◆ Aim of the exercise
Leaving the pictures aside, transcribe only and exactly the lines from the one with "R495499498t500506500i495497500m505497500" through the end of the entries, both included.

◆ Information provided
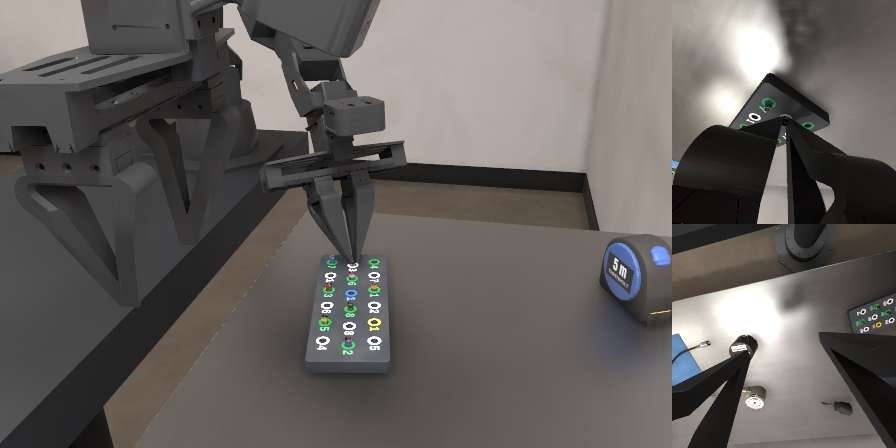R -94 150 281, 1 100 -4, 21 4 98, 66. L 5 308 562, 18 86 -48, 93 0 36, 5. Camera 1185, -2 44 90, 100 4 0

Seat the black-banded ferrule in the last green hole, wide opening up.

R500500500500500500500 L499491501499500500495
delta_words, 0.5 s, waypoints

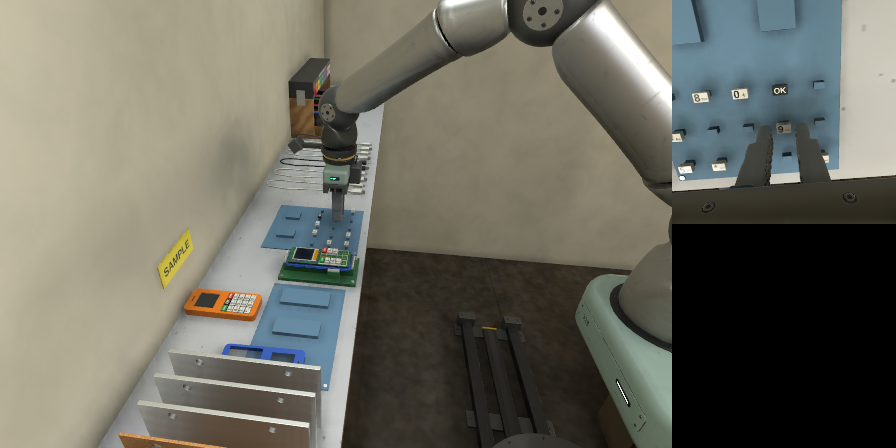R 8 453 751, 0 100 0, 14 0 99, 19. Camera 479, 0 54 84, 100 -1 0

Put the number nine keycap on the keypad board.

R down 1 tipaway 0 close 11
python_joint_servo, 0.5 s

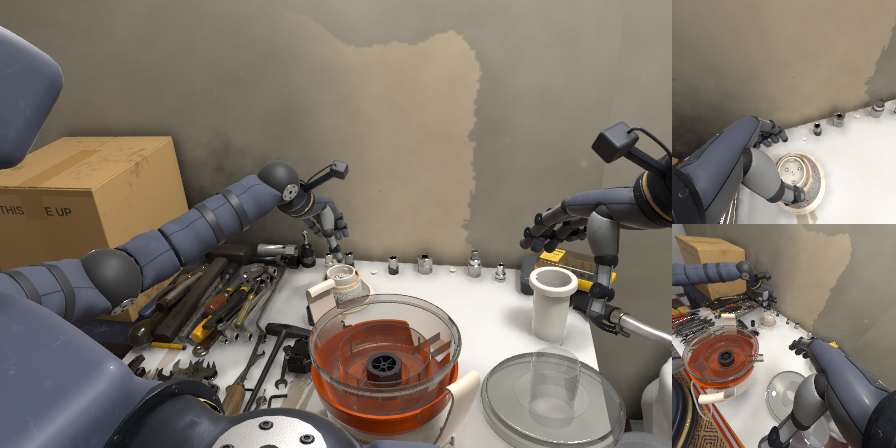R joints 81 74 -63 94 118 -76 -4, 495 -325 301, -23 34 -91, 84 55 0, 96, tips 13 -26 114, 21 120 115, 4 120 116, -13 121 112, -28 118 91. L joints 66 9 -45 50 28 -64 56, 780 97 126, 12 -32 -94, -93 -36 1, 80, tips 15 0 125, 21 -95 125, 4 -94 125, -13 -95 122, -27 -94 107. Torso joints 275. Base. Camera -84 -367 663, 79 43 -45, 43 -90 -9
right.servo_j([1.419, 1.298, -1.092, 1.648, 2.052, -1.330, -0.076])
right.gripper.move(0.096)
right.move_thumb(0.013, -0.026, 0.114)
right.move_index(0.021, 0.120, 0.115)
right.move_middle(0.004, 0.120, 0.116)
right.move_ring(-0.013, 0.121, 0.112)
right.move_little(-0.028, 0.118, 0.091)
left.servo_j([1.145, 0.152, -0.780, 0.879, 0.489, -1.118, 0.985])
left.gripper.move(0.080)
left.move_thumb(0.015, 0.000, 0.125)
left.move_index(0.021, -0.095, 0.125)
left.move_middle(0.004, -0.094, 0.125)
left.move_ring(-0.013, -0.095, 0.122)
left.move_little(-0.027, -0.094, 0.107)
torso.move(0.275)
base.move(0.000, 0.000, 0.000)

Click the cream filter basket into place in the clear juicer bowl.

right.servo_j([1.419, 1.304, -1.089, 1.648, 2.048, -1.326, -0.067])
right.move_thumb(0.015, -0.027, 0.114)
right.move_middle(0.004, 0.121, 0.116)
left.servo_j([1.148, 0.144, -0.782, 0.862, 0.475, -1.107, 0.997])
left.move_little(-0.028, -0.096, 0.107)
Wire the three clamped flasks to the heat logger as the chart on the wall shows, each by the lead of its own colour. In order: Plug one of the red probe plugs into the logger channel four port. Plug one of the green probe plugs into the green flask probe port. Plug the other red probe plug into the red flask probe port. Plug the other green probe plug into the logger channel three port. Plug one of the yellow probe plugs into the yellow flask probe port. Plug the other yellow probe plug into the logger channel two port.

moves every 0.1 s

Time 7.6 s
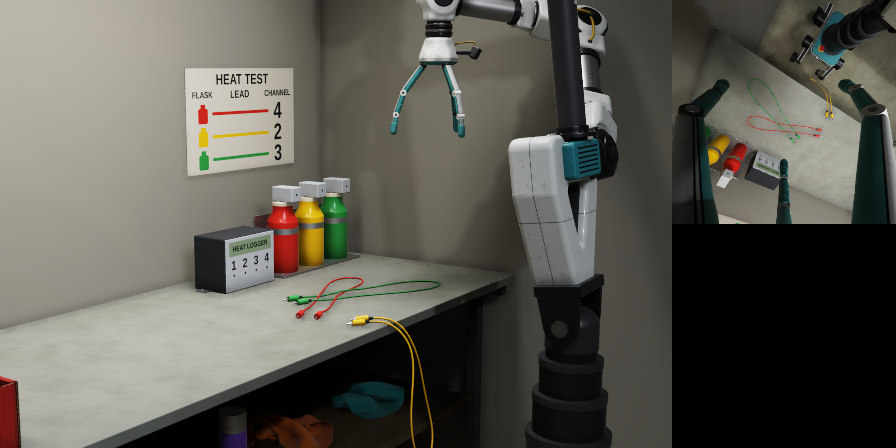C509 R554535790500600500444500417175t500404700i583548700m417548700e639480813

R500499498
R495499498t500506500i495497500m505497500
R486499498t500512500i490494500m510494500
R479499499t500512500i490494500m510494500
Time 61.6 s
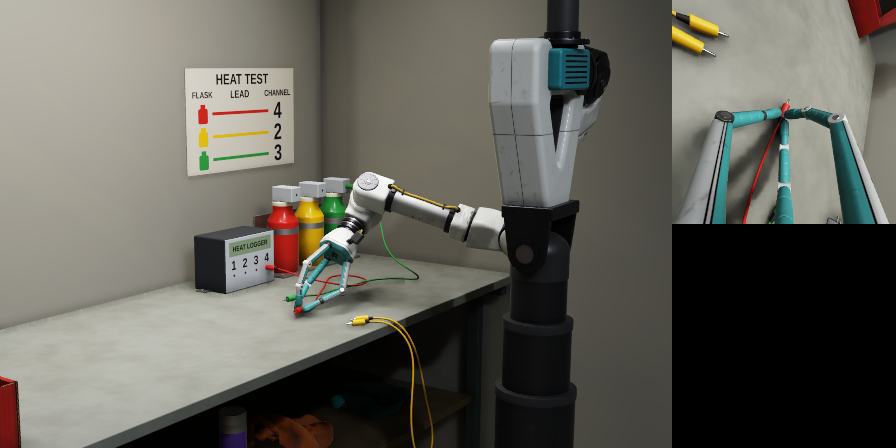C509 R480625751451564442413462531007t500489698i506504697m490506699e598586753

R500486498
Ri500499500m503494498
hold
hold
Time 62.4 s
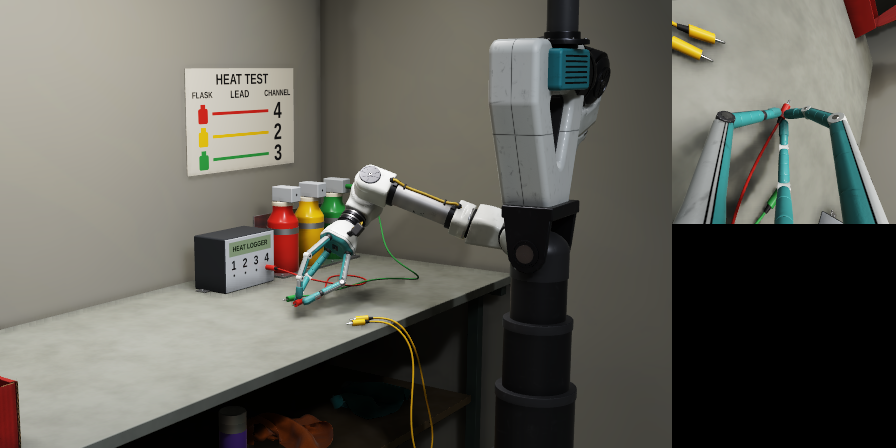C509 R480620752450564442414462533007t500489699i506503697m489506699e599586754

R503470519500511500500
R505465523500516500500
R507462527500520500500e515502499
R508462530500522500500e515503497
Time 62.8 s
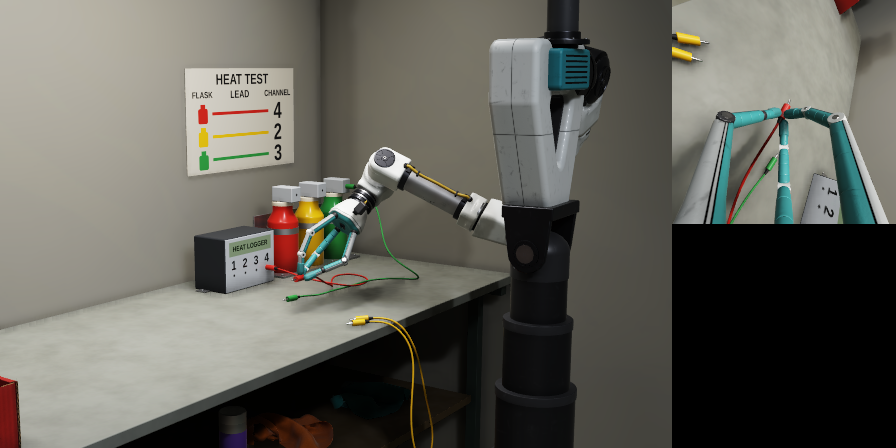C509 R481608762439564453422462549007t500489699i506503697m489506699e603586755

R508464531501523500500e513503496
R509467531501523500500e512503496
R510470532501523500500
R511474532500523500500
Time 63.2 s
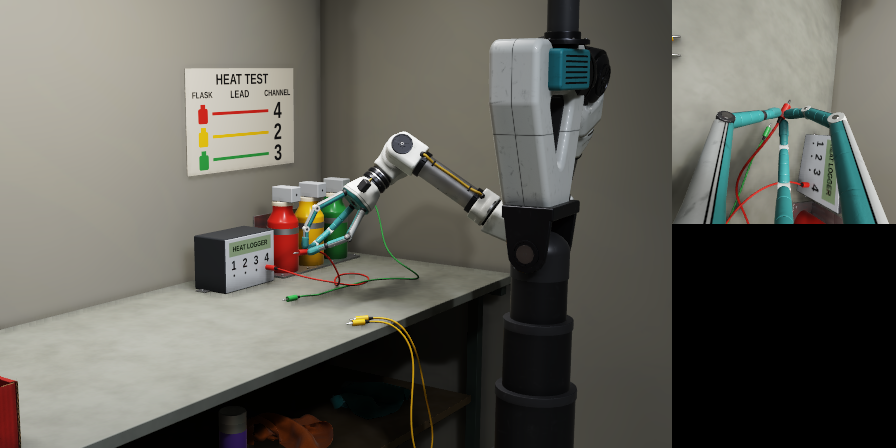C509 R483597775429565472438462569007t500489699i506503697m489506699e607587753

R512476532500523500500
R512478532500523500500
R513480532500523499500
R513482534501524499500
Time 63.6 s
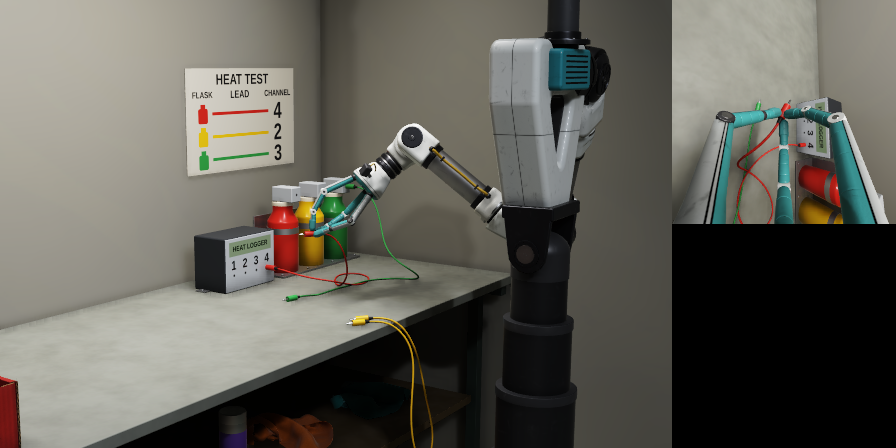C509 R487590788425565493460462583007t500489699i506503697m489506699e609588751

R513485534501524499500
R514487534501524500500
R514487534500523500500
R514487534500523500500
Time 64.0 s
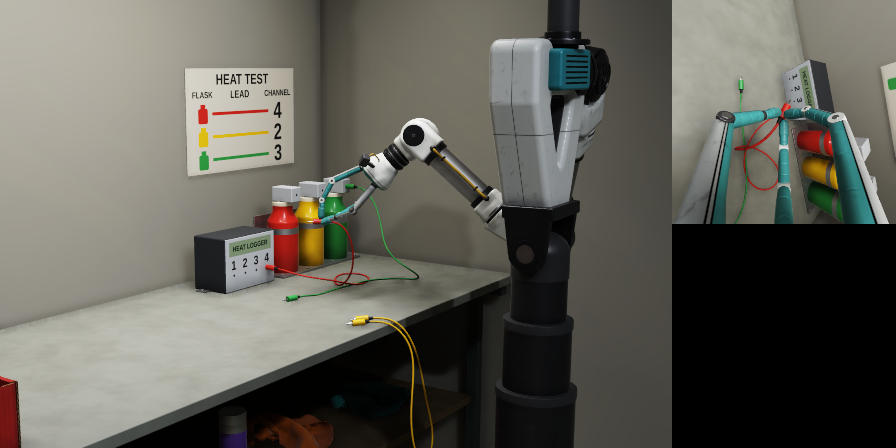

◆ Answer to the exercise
R495499498t500506500i495497500m505497500
R486499498t500512500i490494500m510494500
R479499499t500512500i490494500m510494500
Time 61.6 s
C509 R480625751451564442413462531007t500489698i506504697m490506699e598586753

R500486498
Ri500499500m503494498
hold
hold
Time 62.4 s
C509 R480620752450564442414462533007t500489699i506503697m489506699e599586754

R503470519500511500500
R505465523500516500500
R507462527500520500500e515502499
R508462530500522500500e515503497
Time 62.8 s
C509 R481608762439564453422462549007t500489699i506503697m489506699e603586755

R508464531501523500500e513503496
R509467531501523500500e512503496
R510470532501523500500
R511474532500523500500
Time 63.2 s
C509 R483597775429565472438462569007t500489699i506503697m489506699e607587753

R512476532500523500500
R512478532500523500500
R513480532500523499500
R513482534501524499500
Time 63.6 s
C509 R487590788425565493460462583007t500489699i506503697m489506699e609588751

R513485534501524499500
R514487534501524500500
R514487534500523500500
R514487534500523500500
Time 64.0 s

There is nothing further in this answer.